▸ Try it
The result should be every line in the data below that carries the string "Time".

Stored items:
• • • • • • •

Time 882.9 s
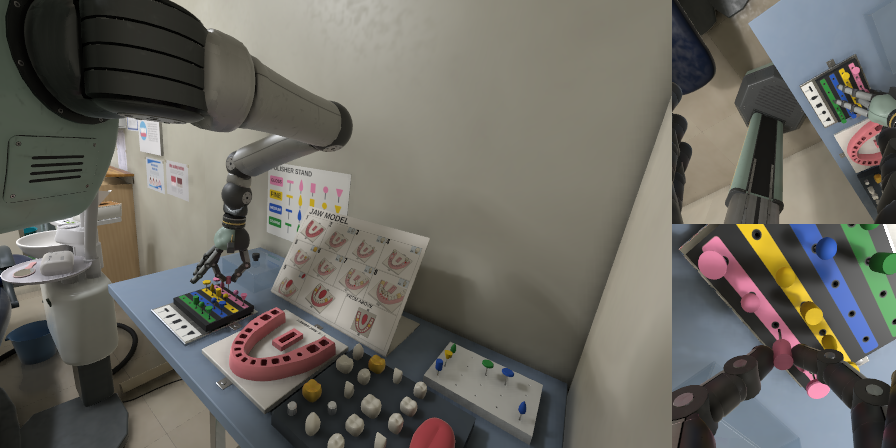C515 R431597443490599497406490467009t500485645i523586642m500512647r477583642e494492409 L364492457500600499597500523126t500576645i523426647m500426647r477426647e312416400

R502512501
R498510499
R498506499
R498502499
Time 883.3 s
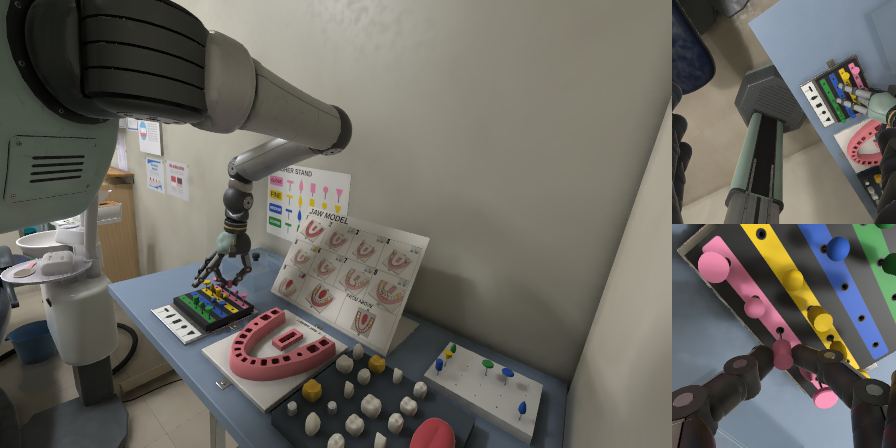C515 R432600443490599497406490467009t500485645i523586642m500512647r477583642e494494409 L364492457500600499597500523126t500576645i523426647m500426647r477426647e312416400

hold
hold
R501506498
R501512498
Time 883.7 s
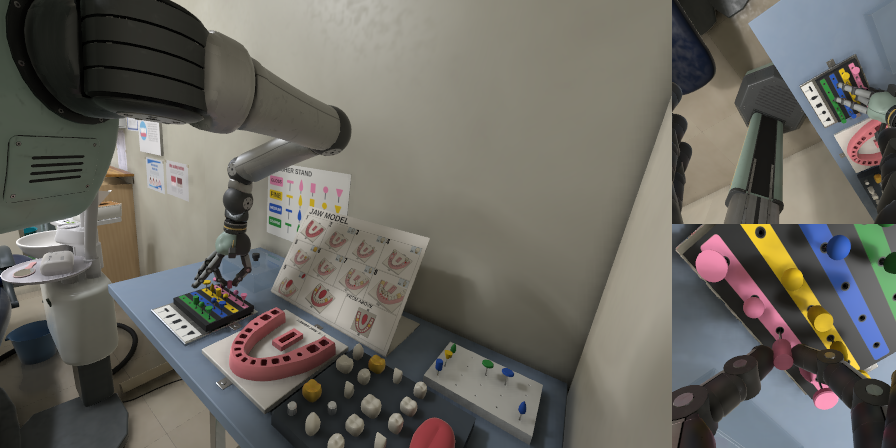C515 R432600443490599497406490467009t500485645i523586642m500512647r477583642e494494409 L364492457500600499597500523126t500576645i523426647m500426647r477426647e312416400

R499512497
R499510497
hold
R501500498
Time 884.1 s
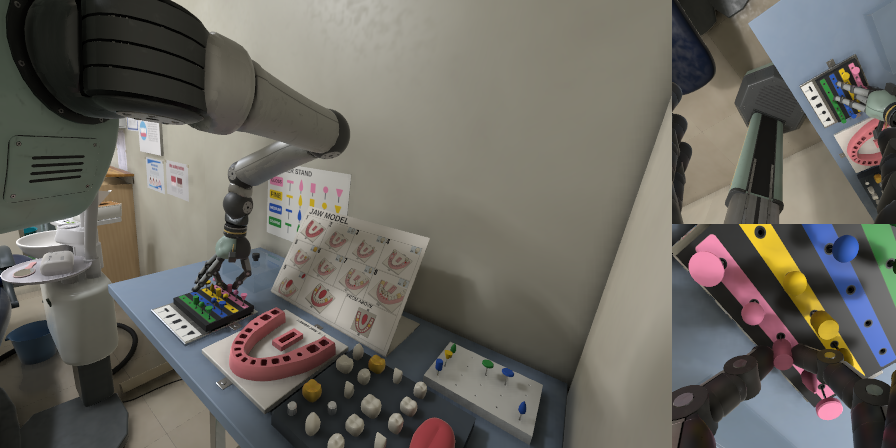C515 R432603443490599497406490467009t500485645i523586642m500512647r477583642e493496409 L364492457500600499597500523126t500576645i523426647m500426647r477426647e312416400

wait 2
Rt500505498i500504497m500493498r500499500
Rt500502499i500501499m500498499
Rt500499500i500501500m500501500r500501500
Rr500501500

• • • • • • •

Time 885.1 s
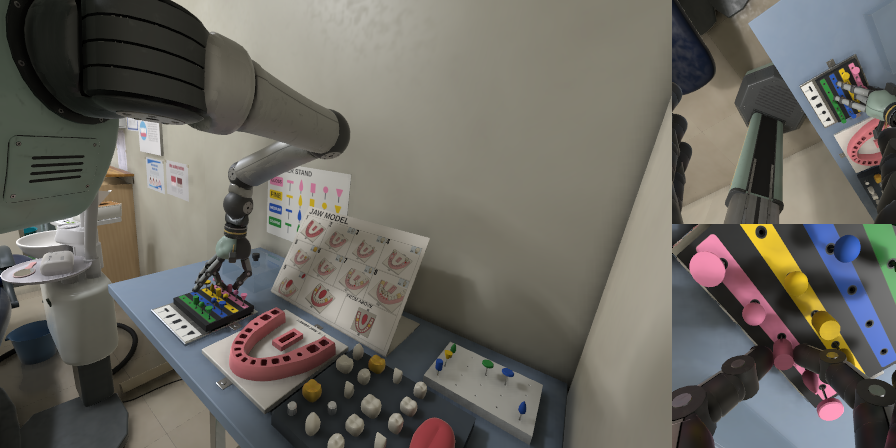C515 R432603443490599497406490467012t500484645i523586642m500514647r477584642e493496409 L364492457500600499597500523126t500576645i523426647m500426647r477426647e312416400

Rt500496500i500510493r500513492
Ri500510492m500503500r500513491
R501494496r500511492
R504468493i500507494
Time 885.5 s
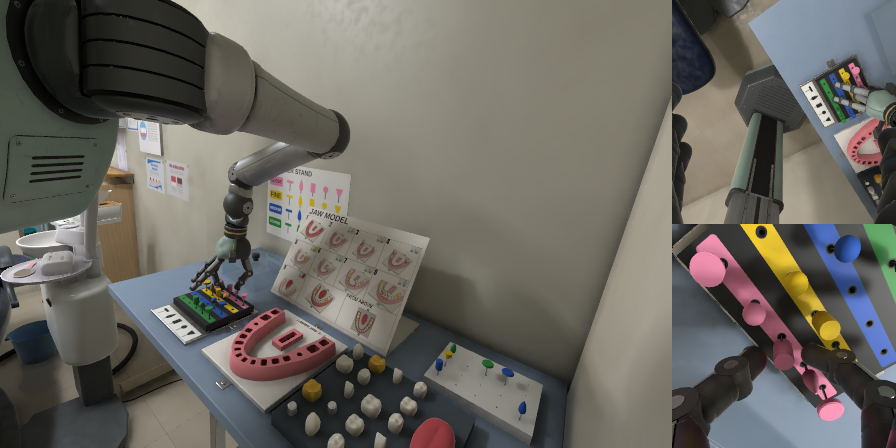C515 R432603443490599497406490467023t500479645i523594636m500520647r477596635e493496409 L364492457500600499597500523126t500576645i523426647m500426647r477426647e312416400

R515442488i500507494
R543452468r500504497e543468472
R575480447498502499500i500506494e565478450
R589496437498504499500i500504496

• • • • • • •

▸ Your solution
Time 882.9 s
Time 883.3 s
Time 883.7 s
Time 884.1 s
Time 885.1 s
Time 885.5 s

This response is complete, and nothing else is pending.